Située dans le Pacifique central, à proximité de l’équateur, l’île couvre une superficie d’environ 21 kilomètres carrés.
Le territoire a successivement été placé sous administration allemande, australienne et japonaise avant d’obtenir son indépendance le 31 janvier 1968.
L’histoire récente du pays a été profondément marquée par l’exploitation du phosphate. Cette ressource naturelle a permis à l’île de connaître une période de prospérité exceptionnelle durant les années 1970.
Pendant plusieurs années, les revenus tirés du phosphate ont fait de la population locale l’une des plus riches du monde par habitant. L’épuisement progressif des gisements exploitables et les difficultés de gestion de ces ressources ont cependant provoqué une importante crise économique à partir des années 1990.
Un pays à la recherche d’un nouveau modèle économique
Naoero tente aujourd’hui de diversifier son économie afin de réduire sa dépendance aux revenus liés au phosphate et aux accords conclus avec ses partenaires étrangers.
Le gouvernement développe notamment des projets dans les domaines des infrastructures, des services, des transports et de l’investissement international.
Le territoire reste également particulièrement exposé aux conséquences de l’érosion côtière et de la montée du niveau de la mer.
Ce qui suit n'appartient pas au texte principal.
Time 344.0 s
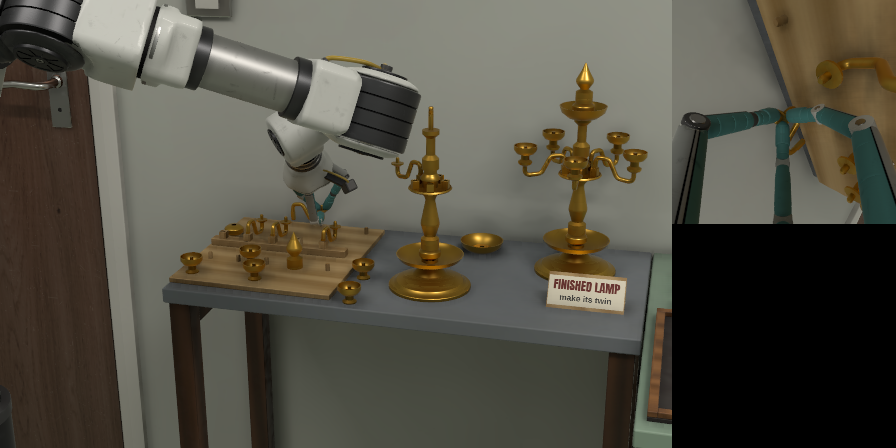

Une grande partie des habitations et des infrastructures publiques se trouve à proximité immédiate du littoral.
Les autorités souhaitent donc déplacer progressivement certains équipements vers les zones centrales et plus élevées de l’île.
Un programme de citoyenneté contre investissement a notamment été créé afin d’attirer des capitaux étrangers et de financer une partie de ces projets d’adaptation.
Un changement de nom à portée internationale
La décision de Naoero s’inscrit dans une pratique déjà adoptée par plusieurs États souhaitant harmoniser leur nom international avec celui utilisé dans leur langue nationale.
En 2018, le Swaziland avait ainsi choisi de devenir officiellement Eswatini. En 2022, la Turquie avait demandé aux Nations unies et à ses partenaires internationaux d’utiliser l’appellation Türkiye.
Dans le cas de Naoero, la décision relève avant tout d’un choix souverain et institutionnel. Elle permet au pays de présenter à l’étranger le même nom que celui employé depuis longtemps par sa population.
David Adeang a estimé que cette évolution marquait le début d’un renouveau de la fierté nationale.
Pour ce petit État du Pacifique, confronté à d’importants défis économiques, environnementaux et diplomatiques, l’adoption du nom Naoero doit désormais permettre d’affirmer plus clairement son identité sur la scène internationale.